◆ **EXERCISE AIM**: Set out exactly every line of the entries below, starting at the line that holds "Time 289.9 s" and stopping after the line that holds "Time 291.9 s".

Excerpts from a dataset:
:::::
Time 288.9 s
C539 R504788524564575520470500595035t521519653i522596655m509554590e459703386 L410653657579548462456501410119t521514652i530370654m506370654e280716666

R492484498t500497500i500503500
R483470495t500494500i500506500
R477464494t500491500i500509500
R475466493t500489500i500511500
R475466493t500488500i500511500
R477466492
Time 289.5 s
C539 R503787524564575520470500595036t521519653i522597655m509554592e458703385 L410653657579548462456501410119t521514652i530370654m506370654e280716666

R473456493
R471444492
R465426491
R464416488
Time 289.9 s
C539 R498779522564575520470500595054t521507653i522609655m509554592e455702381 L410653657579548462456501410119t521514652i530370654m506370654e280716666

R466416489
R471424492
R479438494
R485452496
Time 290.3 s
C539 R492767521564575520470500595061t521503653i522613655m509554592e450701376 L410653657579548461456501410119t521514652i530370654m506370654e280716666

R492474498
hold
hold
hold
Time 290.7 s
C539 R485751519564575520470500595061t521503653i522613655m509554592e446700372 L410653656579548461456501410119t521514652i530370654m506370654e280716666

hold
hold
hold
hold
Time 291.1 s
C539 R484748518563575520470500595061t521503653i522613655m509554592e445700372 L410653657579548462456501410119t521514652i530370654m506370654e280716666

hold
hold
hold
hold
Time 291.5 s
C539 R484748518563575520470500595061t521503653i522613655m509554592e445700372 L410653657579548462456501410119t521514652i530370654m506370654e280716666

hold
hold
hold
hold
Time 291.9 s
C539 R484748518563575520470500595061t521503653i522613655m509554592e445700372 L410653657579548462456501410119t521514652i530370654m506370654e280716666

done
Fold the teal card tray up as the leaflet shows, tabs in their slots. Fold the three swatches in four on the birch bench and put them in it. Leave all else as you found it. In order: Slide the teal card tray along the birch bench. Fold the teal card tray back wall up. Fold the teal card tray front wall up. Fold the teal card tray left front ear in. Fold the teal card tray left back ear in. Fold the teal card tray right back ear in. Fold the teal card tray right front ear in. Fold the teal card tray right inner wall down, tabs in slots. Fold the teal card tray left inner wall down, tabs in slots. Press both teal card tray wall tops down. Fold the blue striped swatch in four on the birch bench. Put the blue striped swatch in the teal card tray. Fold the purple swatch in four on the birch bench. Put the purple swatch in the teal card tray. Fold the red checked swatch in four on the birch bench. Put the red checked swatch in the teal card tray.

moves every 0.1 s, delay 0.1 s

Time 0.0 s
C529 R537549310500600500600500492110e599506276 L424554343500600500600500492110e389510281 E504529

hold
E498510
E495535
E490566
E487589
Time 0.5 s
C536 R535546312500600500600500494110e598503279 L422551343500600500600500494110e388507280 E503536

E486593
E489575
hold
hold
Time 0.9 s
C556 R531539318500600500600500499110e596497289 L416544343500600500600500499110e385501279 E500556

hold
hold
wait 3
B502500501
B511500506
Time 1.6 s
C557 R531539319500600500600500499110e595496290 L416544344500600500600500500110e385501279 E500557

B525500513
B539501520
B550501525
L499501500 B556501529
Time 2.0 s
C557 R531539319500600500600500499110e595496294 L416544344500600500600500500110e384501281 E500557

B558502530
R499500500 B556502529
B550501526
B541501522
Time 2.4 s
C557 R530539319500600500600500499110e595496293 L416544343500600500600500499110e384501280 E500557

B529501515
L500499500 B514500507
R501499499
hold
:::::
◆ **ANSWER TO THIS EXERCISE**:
Time 289.9 s
C539 R498779522564575520470500595054t521507653i522609655m509554592e455702381 L410653657579548462456501410119t521514652i530370654m506370654e280716666

R466416489
R471424492
R479438494
R485452496
Time 290.3 s
C539 R492767521564575520470500595061t521503653i522613655m509554592e450701376 L410653657579548461456501410119t521514652i530370654m506370654e280716666

R492474498
hold
hold
hold
Time 290.7 s
C539 R485751519564575520470500595061t521503653i522613655m509554592e446700372 L410653656579548461456501410119t521514652i530370654m506370654e280716666

hold
hold
hold
hold
Time 291.1 s
C539 R484748518563575520470500595061t521503653i522613655m509554592e445700372 L410653657579548462456501410119t521514652i530370654m506370654e280716666

hold
hold
hold
hold
Time 291.5 s
C539 R484748518563575520470500595061t521503653i522613655m509554592e445700372 L410653657579548462456501410119t521514652i530370654m506370654e280716666

hold
hold
hold
hold
Time 291.9 s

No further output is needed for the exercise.